可以将文章内容翻译成中文,广告屏蔽插件可能会导致该功能失效(如失效，请关闭广告屏蔽插件后再试):

问题:

I am currently dealing witha very small data set (20 observations, I know it's terrible). But I need to somehow forecast out the values. When I simply regress time on the dependent variable I am able to get a prediction, but when I add lagged or differenced variables it does not predict more than one year into the future. Is this due to having too few observations?

Here is my code for context.

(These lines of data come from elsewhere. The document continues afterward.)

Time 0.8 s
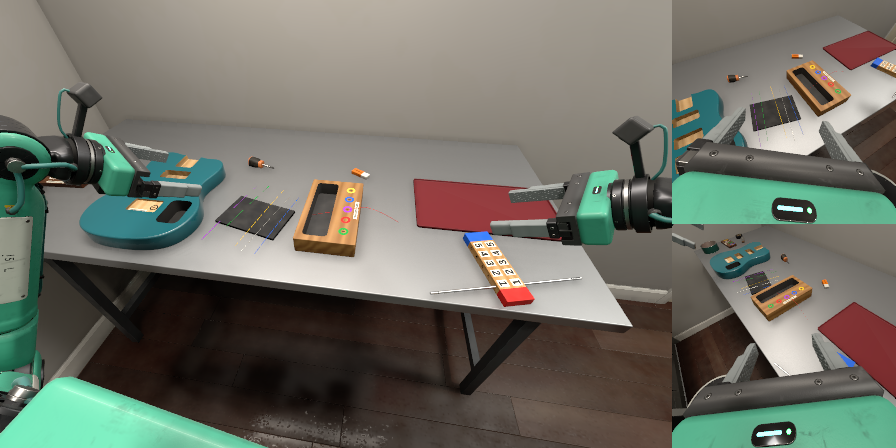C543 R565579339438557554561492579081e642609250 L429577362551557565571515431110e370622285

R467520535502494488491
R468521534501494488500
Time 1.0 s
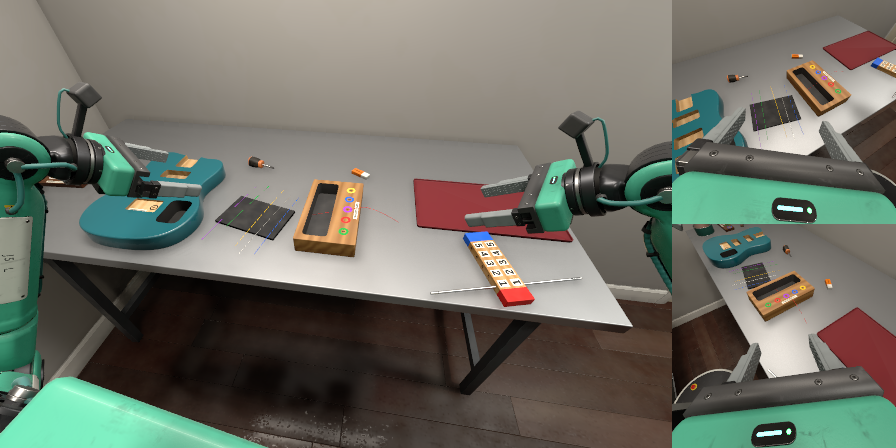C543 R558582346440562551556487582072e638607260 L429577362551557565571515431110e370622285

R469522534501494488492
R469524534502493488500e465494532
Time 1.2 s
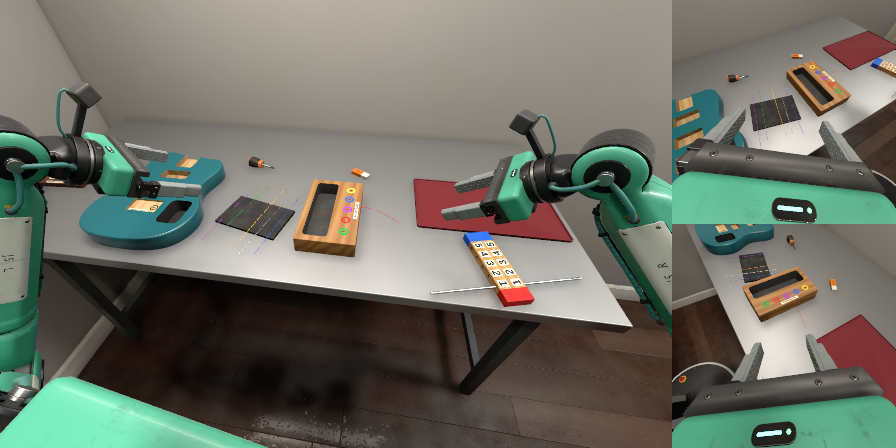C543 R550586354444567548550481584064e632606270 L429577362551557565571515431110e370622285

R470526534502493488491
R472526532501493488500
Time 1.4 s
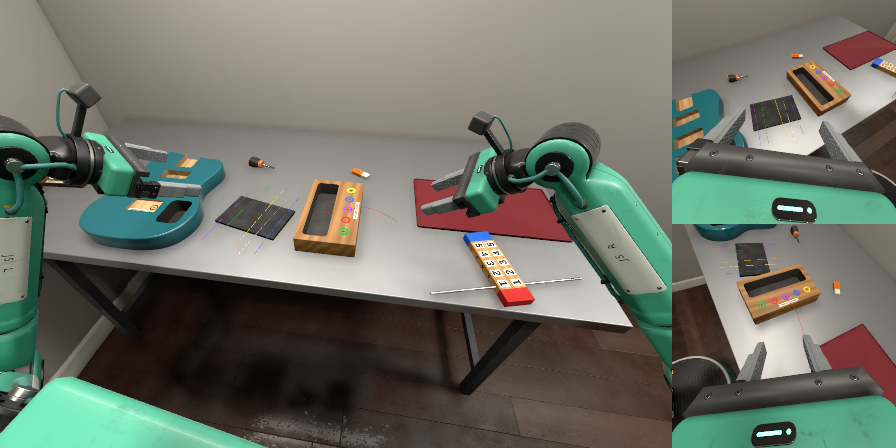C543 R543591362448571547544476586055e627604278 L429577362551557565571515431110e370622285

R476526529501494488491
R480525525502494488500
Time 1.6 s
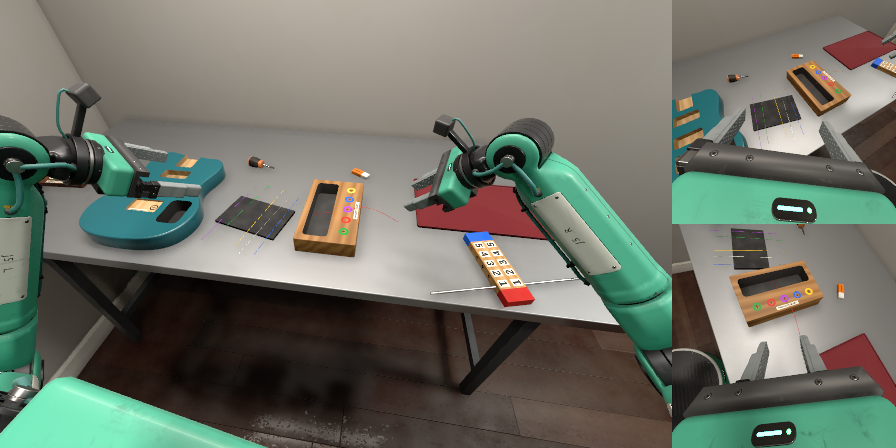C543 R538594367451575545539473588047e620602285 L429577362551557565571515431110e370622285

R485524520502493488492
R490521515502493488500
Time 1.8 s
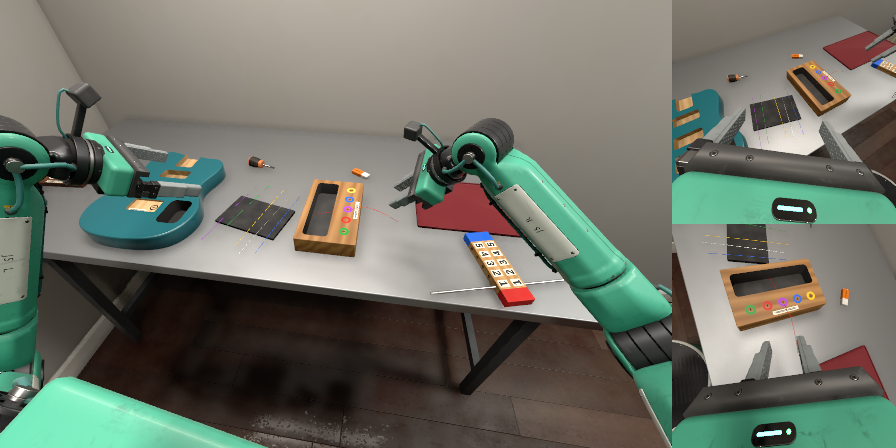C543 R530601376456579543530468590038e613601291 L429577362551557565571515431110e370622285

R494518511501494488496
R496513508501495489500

The two lines have have commented out result in a better fitting prediction for present data, but generate only one future prediction.

use "scrappage.dta", clear

drop if year == 1993

tsappend, add(12)

tsset year, y

reg scrappagerate year

*reg scrappagerate year l.scrappagerate l2.scrappagerate

*reg scrappagerate year d.scrappagerate d2.scrappagerate

predict p

predict yp if year>year(2013)

tsline yp p scrappagerate

Sorry if this is a stupid question, this is my first time using Stata to predict values.

回答1:

Take a look here for a solution and explanation. Essentially, you can use arima to estimate a model without AR or MA components (which should be equivalent to OLS with reg) and create the dynamic/recursive forecast:

arima y L(1/2).y, hessian
predict y_dynhat, dyn(tm(2011m2)))

Just replace 2011m2 with whatever the actual last monthly date where you observe y. The hessian option will force the standard errors to match OLS more closely.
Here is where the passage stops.